Use the Microsoft documentation to limit the scope. For example, see https://learn.microsoft.com/en-us/graph/auth-limit-mailbox-access for steps to limit the scope before provisioning Hybrid Calendar.

Provisioning Hybrid Calendar with API operations

The Hybrid Calendar uses the Microsoft Graph API to access Microsoft 365 calendar events. This API supports a broad range of operations with Microsoft 365. However, the Hybrid Calendar only uses a subset of commands that are related to calendar use cases.

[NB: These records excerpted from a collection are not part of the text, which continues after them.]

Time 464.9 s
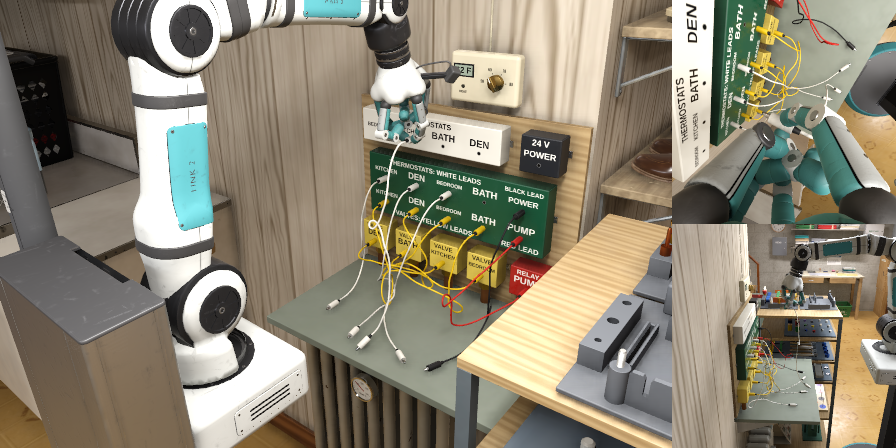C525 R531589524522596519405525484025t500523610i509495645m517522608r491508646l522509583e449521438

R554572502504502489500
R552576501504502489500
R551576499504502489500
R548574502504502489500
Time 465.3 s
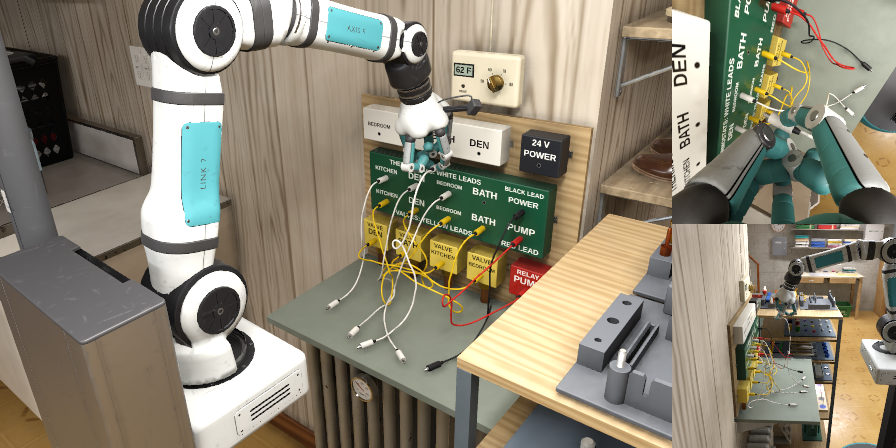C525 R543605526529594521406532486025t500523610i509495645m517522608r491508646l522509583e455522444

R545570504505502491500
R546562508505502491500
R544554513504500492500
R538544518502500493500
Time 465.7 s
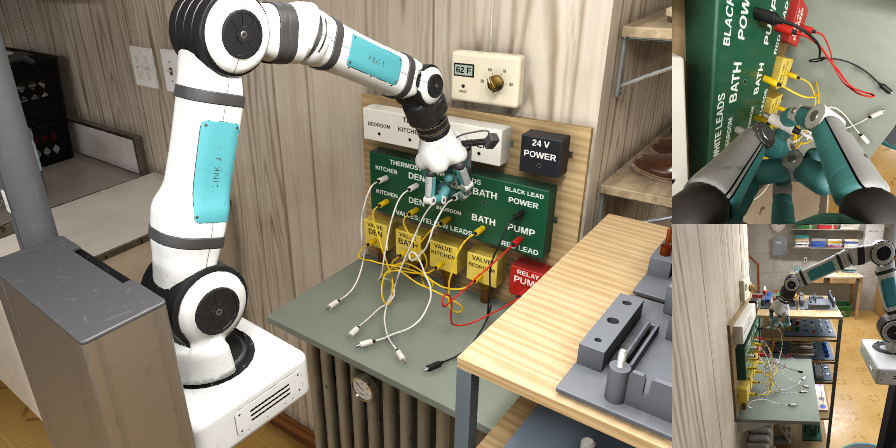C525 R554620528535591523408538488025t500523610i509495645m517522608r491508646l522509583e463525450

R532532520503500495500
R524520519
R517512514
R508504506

Table 1. Operations currently used by Hybrid Calendar
Graph operation	Usage
POST /users/{id \| userPrincipalName}/calendar/events	Add an event or meeting to a user's calendar.
GET /users/{id \| userPrincipalName}/events/{id}	Retrieve details about a single event in a user's calendar.
GET /users/{id \| userPrincipalName}/calendar/events/{id}/instances? startDateTime={start_datetime}&endDateTime={end_datetime}	Get the occurrences of a recurring meeting for a specified time range.
GET /users/{id \| userPrincipalName}/calendar/events	Retrieve details about events in a user's calendar folder.
POST /subscriptions	Subscribe for notifications on changes to a user's calendar.
GET /users/{id\|userPrincipalName}/mailboxSettings	Get a user's locale and out-of-office status.
DELETE /subscriptions/{id}	Unsubscribe from notifications on changes to a user's calendar.
PATCH /users/{id \| userPrincipalName}/calendar/events/{id}	Update properties of calendar events (including join information and extended properties) in addition to other fields pertaining to the meeting.
POST /users/{id\|userPrincipalName}/calendar/getSchedule	Displays the user availability and free/busy status for a specified time range.
DELETE /users/{id \| userPrincipalName}/calendar/events/{id}	Deletes an event from a calendar.
POST /users/{id \| userPrincipalName}/calendar/events/{id}/{accept \| decline \| tentativelyAccept}	Allows the user to accept/decline/tentatively-accept the status for a meeting.
GET /roleManagement/directory/roleAssignments	Retrieve roles assigned to user requesting consent.